Oil supply is as much about money as it is about geology, technology, and politics.
The ongoing industry debate on the future of oil production, covered in a series of special reports in Oil & Gas Journal last year (OGJ, July 14-Aug. 18, 2003), largely ignores the single most powerful driver: investment incentive.
Oil companies are in business to deliver better value for their shareholders, not to provide the world with enough cheap oil to satisfy its appetites. In the current, confused consumer markets for oil products—where gasoline can sell anywhere from $1/gal to $5/gal—there is insufficient incentive to invest the new capital to meet the perceived demand growth over the medium and long term.
Business investment is largely governed by short-term performance and not by long-term social needs. Oil companies are not immune from these forces. Indeed, they are driven by financial performance obligations more than ever before. The likely consequence over the next 5 years or so is that old oil will decline faster than new oil can replace it.
An oil supply squeeze, if and when it comes, is not an Armageddon for the energy markets of the world. Modern markets are ingenious, responsive, and alert to every opportunity to make money. Governments and institutions are slow to see ahead, slow to react, and have their own electoral and political agendas. They have the power to solve most relatively simple issues, such as fuel supply, but they have not the imagination, courage, or will to initiate fiscal and legislative change to facilitate a seamless energy supply continuum or more-efficient energy demand practices. Crisis is an effective policymaker, but usually a technically unnecessary device.
As with almost all other markets, oil supply is governed by short-term financial and political interests that quite overwhelm any esoteric geological, technological, and long-term economic planning arguments from those outside the magic circle of political and industrial power. The world is a short-term place whose sequence of erratic events eventually produces the long-term outcome.
Oil field developments have planning horizons of not much less than 4-5 years, while corporate strategies are shackled by performance obligations measured in quarters or a year or two. Investors often have even shorter horizons. Company budget horizons run from quarter to quarter, and the stock market rewards companies mainly on current performance. In brief, the real world is short term. And the long run is merely a sequence of short-term behavior patterns.
Policy, fiscal disconnect
There is a disconnect between the need for long-term energy market and policy planning and short-term financial imperatives. The disconnect acts against optimization of oil supply.

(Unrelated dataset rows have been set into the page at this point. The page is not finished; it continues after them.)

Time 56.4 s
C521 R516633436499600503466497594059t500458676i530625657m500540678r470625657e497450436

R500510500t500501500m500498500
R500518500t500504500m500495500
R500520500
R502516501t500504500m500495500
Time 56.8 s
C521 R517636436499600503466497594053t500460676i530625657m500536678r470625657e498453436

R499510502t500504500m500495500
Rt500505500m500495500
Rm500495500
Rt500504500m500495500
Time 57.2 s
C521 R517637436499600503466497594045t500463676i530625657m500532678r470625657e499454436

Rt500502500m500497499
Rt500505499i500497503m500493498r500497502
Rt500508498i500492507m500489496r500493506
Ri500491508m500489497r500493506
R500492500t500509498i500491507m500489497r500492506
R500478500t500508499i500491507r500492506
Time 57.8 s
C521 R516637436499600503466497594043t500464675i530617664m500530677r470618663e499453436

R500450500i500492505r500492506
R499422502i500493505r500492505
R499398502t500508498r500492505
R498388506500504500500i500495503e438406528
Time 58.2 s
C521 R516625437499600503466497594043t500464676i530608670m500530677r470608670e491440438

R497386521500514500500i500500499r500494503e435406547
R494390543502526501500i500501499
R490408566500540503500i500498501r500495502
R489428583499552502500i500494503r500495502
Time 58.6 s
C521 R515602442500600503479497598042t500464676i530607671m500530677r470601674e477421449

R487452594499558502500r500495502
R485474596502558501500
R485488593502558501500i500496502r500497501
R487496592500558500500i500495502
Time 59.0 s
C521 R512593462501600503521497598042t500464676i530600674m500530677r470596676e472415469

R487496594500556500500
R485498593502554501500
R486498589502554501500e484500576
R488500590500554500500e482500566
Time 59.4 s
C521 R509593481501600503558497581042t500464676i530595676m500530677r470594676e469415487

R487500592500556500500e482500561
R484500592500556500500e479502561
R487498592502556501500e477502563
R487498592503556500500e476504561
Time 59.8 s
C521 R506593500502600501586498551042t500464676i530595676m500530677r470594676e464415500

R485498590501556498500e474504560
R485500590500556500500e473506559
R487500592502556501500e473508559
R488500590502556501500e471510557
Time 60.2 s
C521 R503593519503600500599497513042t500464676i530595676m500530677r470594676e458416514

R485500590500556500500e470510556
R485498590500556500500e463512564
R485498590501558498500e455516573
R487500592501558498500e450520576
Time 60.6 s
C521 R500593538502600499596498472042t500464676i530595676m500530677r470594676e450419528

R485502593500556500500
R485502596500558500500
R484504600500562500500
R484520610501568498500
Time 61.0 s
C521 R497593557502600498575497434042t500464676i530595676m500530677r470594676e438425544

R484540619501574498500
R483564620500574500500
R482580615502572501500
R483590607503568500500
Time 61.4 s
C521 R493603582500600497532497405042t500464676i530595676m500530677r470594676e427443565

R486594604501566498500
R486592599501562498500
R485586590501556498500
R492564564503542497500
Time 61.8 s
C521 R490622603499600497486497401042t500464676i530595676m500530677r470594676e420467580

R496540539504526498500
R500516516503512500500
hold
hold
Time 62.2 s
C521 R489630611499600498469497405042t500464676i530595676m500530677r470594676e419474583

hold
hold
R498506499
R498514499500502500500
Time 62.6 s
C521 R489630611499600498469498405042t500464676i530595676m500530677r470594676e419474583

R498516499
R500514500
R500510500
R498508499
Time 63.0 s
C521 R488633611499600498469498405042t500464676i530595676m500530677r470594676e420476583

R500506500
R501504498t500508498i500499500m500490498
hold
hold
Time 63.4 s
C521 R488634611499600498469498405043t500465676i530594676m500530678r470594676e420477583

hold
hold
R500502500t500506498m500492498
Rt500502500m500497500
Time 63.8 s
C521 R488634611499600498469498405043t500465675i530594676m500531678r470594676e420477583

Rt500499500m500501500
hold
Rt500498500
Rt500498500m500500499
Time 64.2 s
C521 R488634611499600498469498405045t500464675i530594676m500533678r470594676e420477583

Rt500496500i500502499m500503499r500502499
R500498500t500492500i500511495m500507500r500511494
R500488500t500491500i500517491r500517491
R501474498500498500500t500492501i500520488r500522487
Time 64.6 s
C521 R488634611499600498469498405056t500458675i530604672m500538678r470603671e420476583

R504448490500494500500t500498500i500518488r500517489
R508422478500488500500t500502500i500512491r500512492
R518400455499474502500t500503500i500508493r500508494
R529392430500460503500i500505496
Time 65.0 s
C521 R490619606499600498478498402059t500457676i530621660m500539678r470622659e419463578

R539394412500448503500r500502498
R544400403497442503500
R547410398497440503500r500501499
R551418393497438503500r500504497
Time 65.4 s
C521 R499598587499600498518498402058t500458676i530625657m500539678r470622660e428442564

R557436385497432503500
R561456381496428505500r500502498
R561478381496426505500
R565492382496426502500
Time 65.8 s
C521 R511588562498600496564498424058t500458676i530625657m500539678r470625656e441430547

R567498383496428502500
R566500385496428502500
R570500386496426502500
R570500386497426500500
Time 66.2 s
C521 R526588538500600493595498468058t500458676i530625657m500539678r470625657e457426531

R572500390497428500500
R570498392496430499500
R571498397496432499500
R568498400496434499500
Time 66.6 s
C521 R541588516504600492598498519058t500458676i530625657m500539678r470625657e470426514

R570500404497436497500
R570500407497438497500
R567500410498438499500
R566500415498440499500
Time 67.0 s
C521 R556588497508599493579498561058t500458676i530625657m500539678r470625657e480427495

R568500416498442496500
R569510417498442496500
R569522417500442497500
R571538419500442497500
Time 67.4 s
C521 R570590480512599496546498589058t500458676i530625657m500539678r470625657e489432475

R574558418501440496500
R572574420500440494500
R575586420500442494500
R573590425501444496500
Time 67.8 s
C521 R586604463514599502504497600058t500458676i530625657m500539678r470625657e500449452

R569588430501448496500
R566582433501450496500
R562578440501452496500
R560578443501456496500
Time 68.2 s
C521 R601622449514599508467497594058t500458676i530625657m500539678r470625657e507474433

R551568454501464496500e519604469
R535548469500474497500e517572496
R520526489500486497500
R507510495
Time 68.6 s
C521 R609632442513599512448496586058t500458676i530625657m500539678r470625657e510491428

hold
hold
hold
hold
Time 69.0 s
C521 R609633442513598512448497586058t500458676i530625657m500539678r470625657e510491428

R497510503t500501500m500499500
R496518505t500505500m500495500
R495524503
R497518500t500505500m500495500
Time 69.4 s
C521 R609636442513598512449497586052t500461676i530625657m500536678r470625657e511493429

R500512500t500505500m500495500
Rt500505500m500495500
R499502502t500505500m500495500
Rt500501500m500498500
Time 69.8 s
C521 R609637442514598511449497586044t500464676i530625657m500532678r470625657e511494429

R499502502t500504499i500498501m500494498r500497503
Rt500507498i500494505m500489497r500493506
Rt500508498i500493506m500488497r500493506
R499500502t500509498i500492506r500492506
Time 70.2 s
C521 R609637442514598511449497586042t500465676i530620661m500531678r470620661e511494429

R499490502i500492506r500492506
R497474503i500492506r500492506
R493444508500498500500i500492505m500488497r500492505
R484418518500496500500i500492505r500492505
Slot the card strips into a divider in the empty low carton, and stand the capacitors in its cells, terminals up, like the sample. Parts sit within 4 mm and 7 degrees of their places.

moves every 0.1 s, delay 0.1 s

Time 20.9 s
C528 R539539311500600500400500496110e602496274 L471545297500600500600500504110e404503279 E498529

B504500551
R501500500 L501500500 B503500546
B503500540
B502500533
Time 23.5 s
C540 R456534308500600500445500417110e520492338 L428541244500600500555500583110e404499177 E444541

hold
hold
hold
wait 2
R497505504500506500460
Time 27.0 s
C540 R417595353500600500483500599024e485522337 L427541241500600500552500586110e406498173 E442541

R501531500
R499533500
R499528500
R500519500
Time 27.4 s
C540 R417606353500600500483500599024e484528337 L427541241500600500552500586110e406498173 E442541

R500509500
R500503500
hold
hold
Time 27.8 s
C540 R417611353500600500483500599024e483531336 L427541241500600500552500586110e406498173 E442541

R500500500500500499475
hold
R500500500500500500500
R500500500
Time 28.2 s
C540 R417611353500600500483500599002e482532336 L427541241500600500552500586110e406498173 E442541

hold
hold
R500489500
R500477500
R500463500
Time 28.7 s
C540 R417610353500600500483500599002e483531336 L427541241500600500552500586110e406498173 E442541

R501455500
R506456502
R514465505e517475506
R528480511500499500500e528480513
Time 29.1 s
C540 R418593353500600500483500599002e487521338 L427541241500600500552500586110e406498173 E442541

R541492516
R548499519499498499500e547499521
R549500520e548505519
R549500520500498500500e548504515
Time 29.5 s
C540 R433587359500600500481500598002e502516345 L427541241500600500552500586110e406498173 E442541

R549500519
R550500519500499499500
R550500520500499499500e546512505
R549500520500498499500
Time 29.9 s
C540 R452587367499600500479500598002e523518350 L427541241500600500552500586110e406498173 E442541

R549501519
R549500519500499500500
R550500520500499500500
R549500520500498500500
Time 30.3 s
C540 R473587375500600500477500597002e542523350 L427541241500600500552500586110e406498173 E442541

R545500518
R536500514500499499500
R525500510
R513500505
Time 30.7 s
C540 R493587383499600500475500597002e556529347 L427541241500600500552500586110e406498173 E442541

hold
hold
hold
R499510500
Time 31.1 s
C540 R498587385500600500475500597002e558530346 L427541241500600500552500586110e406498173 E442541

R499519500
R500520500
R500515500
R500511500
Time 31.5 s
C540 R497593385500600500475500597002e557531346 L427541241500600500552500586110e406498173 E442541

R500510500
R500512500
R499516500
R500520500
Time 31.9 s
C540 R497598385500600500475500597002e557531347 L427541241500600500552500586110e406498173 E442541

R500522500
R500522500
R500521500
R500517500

As Merrill Lynch noted in a recent study, production growth outside the Organization of Petroleum Exporting Countries now is seriously hampered by the oil companies' obligatory focus on high returns. In oil field development terms, projects must be large and low-cost to achieve sufficient scale to make a difference to a large company's business. But there are only a few projects that meet those demanding criteria. For the non-OPEC world, outside the former Soviet Union, such projects can be found only in deep water. That is why large oil companies are betting heavily on developing their reserves in the US Gulf of Mexico and off West Africa to deliver the growth that the stock market now requires.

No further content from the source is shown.